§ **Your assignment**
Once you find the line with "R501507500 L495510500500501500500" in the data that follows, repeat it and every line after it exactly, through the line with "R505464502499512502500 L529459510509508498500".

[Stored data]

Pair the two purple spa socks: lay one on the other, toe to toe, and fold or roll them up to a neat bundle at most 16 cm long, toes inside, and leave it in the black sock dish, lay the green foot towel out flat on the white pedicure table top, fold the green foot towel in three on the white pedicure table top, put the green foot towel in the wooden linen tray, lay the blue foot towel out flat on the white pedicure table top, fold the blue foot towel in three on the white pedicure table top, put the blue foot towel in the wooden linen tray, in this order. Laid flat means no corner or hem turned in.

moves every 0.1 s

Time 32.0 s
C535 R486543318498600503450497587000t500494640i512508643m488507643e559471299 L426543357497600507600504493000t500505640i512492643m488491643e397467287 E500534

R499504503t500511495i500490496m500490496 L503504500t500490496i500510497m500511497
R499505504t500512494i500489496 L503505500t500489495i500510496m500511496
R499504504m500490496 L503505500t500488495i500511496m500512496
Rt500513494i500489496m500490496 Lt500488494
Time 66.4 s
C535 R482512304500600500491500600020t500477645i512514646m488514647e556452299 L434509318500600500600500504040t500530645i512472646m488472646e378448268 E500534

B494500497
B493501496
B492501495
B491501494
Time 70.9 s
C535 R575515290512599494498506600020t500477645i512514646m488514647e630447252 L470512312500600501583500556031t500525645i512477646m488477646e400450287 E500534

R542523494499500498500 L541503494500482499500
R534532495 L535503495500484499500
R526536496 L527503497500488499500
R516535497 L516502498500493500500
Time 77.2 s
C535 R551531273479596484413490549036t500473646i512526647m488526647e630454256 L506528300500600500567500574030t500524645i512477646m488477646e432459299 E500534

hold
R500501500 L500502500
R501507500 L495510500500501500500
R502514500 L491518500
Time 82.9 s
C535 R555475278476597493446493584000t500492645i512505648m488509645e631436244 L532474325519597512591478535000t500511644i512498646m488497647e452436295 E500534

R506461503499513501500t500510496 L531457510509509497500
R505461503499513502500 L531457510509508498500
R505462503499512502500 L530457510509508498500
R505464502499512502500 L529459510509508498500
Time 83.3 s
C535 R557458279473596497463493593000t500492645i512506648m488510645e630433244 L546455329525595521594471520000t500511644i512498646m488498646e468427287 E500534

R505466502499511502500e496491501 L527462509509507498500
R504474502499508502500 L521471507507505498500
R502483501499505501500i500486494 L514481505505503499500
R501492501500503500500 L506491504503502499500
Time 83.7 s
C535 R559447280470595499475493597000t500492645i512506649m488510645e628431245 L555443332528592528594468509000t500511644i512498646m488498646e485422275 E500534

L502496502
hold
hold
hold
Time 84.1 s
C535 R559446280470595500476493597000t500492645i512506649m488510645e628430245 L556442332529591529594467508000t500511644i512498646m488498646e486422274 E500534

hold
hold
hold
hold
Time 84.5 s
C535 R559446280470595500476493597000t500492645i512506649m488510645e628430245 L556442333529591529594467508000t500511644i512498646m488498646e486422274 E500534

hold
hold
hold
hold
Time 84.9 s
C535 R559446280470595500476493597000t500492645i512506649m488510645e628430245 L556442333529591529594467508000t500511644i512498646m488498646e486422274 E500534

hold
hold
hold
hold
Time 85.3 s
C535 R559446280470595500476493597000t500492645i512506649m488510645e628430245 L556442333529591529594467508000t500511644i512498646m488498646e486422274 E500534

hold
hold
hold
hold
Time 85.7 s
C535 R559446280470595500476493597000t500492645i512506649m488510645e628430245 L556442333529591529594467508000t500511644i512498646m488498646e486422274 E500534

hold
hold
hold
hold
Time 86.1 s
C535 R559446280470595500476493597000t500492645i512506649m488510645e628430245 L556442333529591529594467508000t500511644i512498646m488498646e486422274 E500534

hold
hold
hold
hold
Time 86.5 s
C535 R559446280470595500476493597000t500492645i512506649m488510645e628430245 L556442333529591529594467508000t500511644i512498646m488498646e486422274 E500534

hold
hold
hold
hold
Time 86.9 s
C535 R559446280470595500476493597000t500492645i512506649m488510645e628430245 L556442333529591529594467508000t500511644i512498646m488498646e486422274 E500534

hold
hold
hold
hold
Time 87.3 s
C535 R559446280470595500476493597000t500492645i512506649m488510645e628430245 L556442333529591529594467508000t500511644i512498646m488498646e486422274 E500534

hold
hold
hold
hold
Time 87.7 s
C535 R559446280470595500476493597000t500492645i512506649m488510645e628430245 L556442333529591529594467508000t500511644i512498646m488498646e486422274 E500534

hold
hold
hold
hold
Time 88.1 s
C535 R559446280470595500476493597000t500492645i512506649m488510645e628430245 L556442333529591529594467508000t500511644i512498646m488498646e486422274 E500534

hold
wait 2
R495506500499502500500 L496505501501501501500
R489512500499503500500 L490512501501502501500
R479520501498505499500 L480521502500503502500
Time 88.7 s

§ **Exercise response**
R501507500 L495510500500501500500
R502514500 L491518500
Time 82.9 s
C535 R555475278476597493446493584000t500492645i512505648m488509645e631436244 L532474325519597512591478535000t500511644i512498646m488497647e452436295 E500534

R506461503499513501500t500510496 L531457510509509497500
R505461503499513502500 L531457510509508498500
R505462503499512502500 L530457510509508498500
R505464502499512502500 L529459510509508498500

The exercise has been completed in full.